Skeptical Views On Noahs Ark Essay, Research Paper

Skeptical view of the flood myth

As skeptics have long been aware, there was no global flood in the last 5000 years, a boatload of animals did not ground on so-called Mount Ararat or on any mountain, and the world’s animals are not descended from two or seven pairs of each species that lived during the third millennium BC. Nor is there any archaeological proof that a man survived a flood by being on a boat loaded with animals, food, and drinking water.

The Noah’s Ark book summarized here does not claim historicity for Noah or the ark story, but the book does claim that some of the story elements in the Ancient Near East flood were based on an actual river flood. This archaeologically attested flood of the Euphrates River has been radiocarbon dated to about 2900 BC. This flood left a few feet of yellow mud in the Sumerian city Shuruppak, the ruins of which have been found at Tel Fara about 125 miles southeast of Baghdad. Some but not all Sumerian cities also show signs of this river flood at the beginning of the Early Dynastic I period. According to the Sumerian King List, a legendary king named Ziusudra lived in Shuruppak at the time of the flood. There was also a flood myth about king Ziusudra which includes several story elements very similar to the Genesis flood myth. Shuruppak was also the flood hero’s city according to the Epic of Gilgamesh. The flood myth in the Epic of Gilgamesh was adapted from an earlier myth, the Epic of Atrahasis which is also very similar to the Genesis flood myth. Six of these Ancient Near East flood myths contain numerous distinctive story elements that are very similar to the Genesis flood myth and indicate a literary affinity or dependency on a common body of myths about the flood hero Ziusudra and based on the Euphrates River flood of 2900 BC.

Parts of the original myths were physically possible, but other parts were not possible.
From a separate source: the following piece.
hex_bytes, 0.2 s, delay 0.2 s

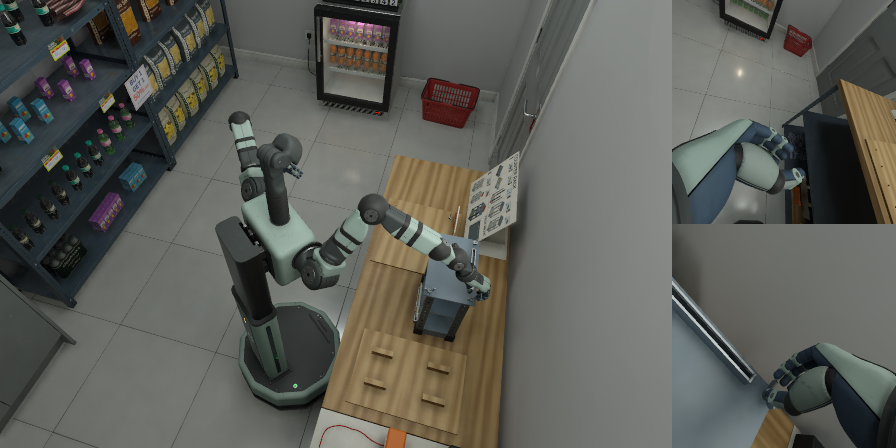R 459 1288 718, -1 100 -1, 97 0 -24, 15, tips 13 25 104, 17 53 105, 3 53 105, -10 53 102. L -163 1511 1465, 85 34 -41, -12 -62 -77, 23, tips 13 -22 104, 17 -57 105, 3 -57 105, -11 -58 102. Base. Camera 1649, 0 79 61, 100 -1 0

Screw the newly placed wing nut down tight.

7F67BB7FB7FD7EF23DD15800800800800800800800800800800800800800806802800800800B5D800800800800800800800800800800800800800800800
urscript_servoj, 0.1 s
The possible parts can be treated as an ancient legend to which mythical material was added later. However, without contemporary artifacts, it is not possible to prove how much of the original legend was true and how much was fiction based on a real flood. In the Noah’s Ark book, the original legend is reconstructed by piecing together fragments from the various surviving editions of the flood myth, like pieces of a jigsaw puzzle. This reconstruction is governed by the requirement that each story element in the legend be physically possible, technologically practical, consistent with archaeological facts, and plausible for 2900 BC. Some of the impossible story elements were mistranslations or misunderstandings, and these are corrected before including them in the reconstructed legend.
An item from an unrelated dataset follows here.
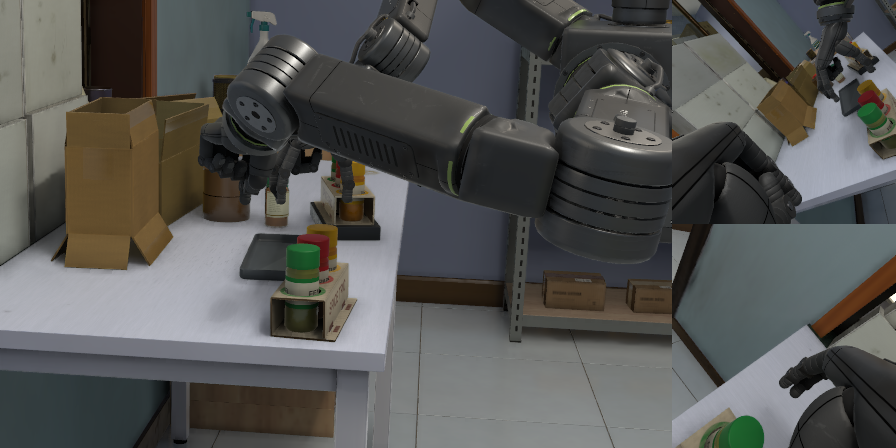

The reconstructed legend is this: Ziusudra reigned for ten years as king of Shuruppak, a Sumerian city then on the Euphrates River. Ziusudra’s reign was at the end of the Jemdet Nasr period that ended with the flood of 2900 BC. Then as now, river barges were used for transporting cargo on the Euphrates River. This cargo included livestock, beer, wine, textiles, lumber, stone, metals, dried fish, vegetable oil, and other cargo. In June about 2900 BC during the annual inundation of the Euphrates River, the river was at crest stage. A six-day thunderstorm caused the river to rise about 15 cubits (22 feet) higher and to overflow the levees. By the time the river began to rise, it was already too late to evacuate to the foothills of the mountains 110 miles away. Ziusudra boarded one the the barges that was already loaded with cargo being transported to market. The runaway barge floated down the Euphrates River into the Persian Gulf and grounded in an estuary at the mouth of the river. After moving to dry land, Ziusudra offered a sacrifice to a Sumerian god on an alter at the top of a temple ziggurat, an artificial hill. Later, story tellers mistranslated the ambiguous word for hill as mountain. The story tellers then erroneously assumed that the nearby barge must have grounded on top of a mountain. Additional details in the reconstructed legend about Ziusudra (Noah) can be found in the Noah’s Ark book.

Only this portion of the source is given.